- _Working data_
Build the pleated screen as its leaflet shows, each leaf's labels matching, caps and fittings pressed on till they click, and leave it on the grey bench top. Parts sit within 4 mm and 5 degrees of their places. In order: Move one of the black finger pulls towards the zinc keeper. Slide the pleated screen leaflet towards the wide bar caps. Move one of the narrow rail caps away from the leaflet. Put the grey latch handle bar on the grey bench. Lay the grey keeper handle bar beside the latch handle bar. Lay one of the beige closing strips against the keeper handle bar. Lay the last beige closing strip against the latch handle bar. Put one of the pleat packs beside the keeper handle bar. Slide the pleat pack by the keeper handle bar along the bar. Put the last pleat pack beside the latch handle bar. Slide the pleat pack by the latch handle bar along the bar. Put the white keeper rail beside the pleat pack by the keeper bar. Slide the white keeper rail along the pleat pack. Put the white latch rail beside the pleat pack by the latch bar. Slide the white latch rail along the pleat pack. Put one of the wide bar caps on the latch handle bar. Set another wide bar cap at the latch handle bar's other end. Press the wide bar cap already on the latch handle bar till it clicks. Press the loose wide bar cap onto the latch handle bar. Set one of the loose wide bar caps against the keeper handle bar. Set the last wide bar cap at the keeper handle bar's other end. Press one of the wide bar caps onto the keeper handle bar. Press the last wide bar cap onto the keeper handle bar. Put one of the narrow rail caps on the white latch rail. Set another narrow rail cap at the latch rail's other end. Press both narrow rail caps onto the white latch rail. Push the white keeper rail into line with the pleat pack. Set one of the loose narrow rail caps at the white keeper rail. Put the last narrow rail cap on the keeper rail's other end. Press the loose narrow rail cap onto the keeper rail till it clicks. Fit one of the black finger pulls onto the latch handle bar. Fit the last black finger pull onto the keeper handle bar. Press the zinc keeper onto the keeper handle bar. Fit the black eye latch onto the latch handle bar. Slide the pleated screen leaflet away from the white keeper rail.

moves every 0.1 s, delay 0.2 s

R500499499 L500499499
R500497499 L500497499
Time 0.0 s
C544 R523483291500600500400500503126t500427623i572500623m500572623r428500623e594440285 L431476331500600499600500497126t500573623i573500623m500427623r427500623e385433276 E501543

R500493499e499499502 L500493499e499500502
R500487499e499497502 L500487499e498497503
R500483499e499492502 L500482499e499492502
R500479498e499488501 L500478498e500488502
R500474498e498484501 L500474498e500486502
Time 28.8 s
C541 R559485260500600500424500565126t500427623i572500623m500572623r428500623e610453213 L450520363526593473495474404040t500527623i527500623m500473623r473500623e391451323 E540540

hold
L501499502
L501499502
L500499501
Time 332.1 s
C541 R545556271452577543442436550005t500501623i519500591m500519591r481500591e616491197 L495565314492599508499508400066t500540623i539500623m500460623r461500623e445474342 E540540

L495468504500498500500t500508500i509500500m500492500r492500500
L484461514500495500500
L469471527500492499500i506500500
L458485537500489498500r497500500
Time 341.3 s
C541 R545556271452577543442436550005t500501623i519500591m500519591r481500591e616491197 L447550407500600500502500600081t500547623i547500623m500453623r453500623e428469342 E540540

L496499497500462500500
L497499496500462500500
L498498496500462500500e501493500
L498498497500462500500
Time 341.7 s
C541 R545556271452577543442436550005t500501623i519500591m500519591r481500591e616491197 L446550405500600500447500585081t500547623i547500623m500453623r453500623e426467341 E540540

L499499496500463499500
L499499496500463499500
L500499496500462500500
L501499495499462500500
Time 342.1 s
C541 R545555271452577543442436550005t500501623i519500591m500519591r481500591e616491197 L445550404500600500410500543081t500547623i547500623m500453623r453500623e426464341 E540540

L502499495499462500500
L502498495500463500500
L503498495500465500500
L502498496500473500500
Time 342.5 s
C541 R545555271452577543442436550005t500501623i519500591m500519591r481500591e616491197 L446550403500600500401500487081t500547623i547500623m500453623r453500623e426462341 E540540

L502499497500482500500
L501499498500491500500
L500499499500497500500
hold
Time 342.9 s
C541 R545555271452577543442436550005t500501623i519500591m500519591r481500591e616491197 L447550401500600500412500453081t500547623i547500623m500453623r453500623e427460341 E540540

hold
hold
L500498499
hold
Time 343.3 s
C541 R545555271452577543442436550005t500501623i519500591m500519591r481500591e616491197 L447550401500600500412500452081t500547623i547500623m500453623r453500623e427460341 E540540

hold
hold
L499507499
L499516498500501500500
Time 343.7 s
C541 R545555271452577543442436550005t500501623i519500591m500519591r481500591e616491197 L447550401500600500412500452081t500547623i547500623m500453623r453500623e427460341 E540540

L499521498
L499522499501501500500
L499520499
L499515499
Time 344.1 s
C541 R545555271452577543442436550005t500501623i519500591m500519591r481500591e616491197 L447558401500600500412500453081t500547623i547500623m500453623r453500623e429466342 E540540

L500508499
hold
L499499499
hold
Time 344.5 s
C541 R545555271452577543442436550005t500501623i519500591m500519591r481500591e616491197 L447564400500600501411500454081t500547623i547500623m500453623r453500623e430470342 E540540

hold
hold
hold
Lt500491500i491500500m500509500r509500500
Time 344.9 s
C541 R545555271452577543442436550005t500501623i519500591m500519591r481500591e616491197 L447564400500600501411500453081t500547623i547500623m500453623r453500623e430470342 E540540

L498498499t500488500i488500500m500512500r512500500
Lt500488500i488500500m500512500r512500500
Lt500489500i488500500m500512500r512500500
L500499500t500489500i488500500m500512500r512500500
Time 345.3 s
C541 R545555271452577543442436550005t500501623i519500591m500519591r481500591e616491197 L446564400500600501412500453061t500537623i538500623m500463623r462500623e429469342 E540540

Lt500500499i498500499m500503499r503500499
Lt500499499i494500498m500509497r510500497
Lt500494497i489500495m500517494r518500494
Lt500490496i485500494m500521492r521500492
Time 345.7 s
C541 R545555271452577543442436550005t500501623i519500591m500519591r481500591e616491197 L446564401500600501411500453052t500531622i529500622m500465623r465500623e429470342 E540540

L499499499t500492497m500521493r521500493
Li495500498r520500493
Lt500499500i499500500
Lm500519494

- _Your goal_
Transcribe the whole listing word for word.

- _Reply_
Build the pleated screen as its leaflet shows, each leaf's labels matching, caps and fittings pressed on till they click, and leave it on the grey bench top. Parts sit within 4 mm and 5 degrees of their places. In order: Move one of the black finger pulls towards the zinc keeper. Slide the pleated screen leaflet towards the wide bar caps. Move one of the narrow rail caps away from the leaflet. Put the grey latch handle bar on the grey bench. Lay the grey keeper handle bar beside the latch handle bar. Lay one of the beige closing strips against the keeper handle bar. Lay the last beige closing strip against the latch handle bar. Put one of the pleat packs beside the keeper handle bar. Slide the pleat pack by the keeper handle bar along the bar. Put the last pleat pack beside the latch handle bar. Slide the pleat pack by the latch handle bar along the bar. Put the white keeper rail beside the pleat pack by the keeper bar. Slide the white keeper rail along the pleat pack. Put the white latch rail beside the pleat pack by the latch bar. Slide the white latch rail along the pleat pack. Put one of the wide bar caps on the latch handle bar. Set another wide bar cap at the latch handle bar's other end. Press the wide bar cap already on the latch handle bar till it clicks. Press the loose wide bar cap onto the latch handle bar. Set one of the loose wide bar caps against the keeper handle bar. Set the last wide bar cap at the keeper handle bar's other end. Press one of the wide bar caps onto the keeper handle bar. Press the last wide bar cap onto the keeper handle bar. Put one of the narrow rail caps on the white latch rail. Set another narrow rail cap at the latch rail's other end. Press both narrow rail caps onto the white latch rail. Push the white keeper rail into line with the pleat pack. Set one of the loose narrow rail caps at the white keeper rail. Put the last narrow rail cap on the keeper rail's other end. Press the loose narrow rail cap onto the keeper rail till it clicks. Fit one of the black finger pulls onto the latch handle bar. Fit the last black finger pull onto the keeper handle bar. Press the zinc keeper onto the keeper handle bar. Fit the black eye latch onto the latch handle bar. Slide the pleated screen leaflet away from the white keeper rail.

moves every 0.1 s, delay 0.2 s

R500499499 L500499499
R500497499 L500497499
Time 0.0 s
C544 R523483291500600500400500503126t500427623i572500623m500572623r428500623e594440285 L431476331500600499600500497126t500573623i573500623m500427623r427500623e385433276 E501543

R500493499e499499502 L500493499e499500502
R500487499e499497502 L500487499e498497503
R500483499e499492502 L500482499e499492502
R500479498e499488501 L500478498e500488502
R500474498e498484501 L500474498e500486502
Time 28.8 s
C541 R559485260500600500424500565126t500427623i572500623m500572623r428500623e610453213 L450520363526593473495474404040t500527623i527500623m500473623r473500623e391451323 E540540

hold
L501499502
L501499502
L500499501
Time 332.1 s
C541 R545556271452577543442436550005t500501623i519500591m500519591r481500591e616491197 L495565314492599508499508400066t500540623i539500623m500460623r461500623e445474342 E540540

L495468504500498500500t500508500i509500500m500492500r492500500
L484461514500495500500
L469471527500492499500i506500500
L458485537500489498500r497500500
Time 341.3 s
C541 R545556271452577543442436550005t500501623i519500591m500519591r481500591e616491197 L447550407500600500502500600081t500547623i547500623m500453623r453500623e428469342 E540540

L496499497500462500500
L497499496500462500500
L498498496500462500500e501493500
L498498497500462500500
Time 341.7 s
C541 R545556271452577543442436550005t500501623i519500591m500519591r481500591e616491197 L446550405500600500447500585081t500547623i547500623m500453623r453500623e426467341 E540540

L499499496500463499500
L499499496500463499500
L500499496500462500500
L501499495499462500500
Time 342.1 s
C541 R545555271452577543442436550005t500501623i519500591m500519591r481500591e616491197 L445550404500600500410500543081t500547623i547500623m500453623r453500623e426464341 E540540

L502499495499462500500
L502498495500463500500
L503498495500465500500
L502498496500473500500
Time 342.5 s
C541 R545555271452577543442436550005t500501623i519500591m500519591r481500591e616491197 L446550403500600500401500487081t500547623i547500623m500453623r453500623e426462341 E540540

L502499497500482500500
L501499498500491500500
L500499499500497500500
hold
Time 342.9 s
C541 R545555271452577543442436550005t500501623i519500591m500519591r481500591e616491197 L447550401500600500412500453081t500547623i547500623m500453623r453500623e427460341 E540540

hold
hold
L500498499
hold
Time 343.3 s
C541 R545555271452577543442436550005t500501623i519500591m500519591r481500591e616491197 L447550401500600500412500452081t500547623i547500623m500453623r453500623e427460341 E540540

hold
hold
L499507499
L499516498500501500500
Time 343.7 s
C541 R545555271452577543442436550005t500501623i519500591m500519591r481500591e616491197 L447550401500600500412500452081t500547623i547500623m500453623r453500623e427460341 E540540

L499521498
L499522499501501500500
L499520499
L499515499
Time 344.1 s
C541 R545555271452577543442436550005t500501623i519500591m500519591r481500591e616491197 L447558401500600500412500453081t500547623i547500623m500453623r453500623e429466342 E540540

L500508499
hold
L499499499
hold
Time 344.5 s
C541 R545555271452577543442436550005t500501623i519500591m500519591r481500591e616491197 L447564400500600501411500454081t500547623i547500623m500453623r453500623e430470342 E540540

hold
hold
hold
Lt500491500i491500500m500509500r509500500
Time 344.9 s
C541 R545555271452577543442436550005t500501623i519500591m500519591r481500591e616491197 L447564400500600501411500453081t500547623i547500623m500453623r453500623e430470342 E540540

L498498499t500488500i488500500m500512500r512500500
Lt500488500i488500500m500512500r512500500
Lt500489500i488500500m500512500r512500500
L500499500t500489500i488500500m500512500r512500500
Time 345.3 s
C541 R545555271452577543442436550005t500501623i519500591m500519591r481500591e616491197 L446564400500600501412500453061t500537623i538500623m500463623r462500623e429469342 E540540

Lt500500499i498500499m500503499r503500499
Lt500499499i494500498m500509497r510500497
Lt500494497i489500495m500517494r518500494
Lt500490496i485500494m500521492r521500492
Time 345.7 s
C541 R545555271452577543442436550005t500501623i519500591m500519591r481500591e616491197 L446564401500600501411500453052t500531622i529500622m500465623r465500623e429470342 E540540

L499499499t500492497m500521493r521500493
Li495500498r520500493
Lt500499500i499500500
Lm500519494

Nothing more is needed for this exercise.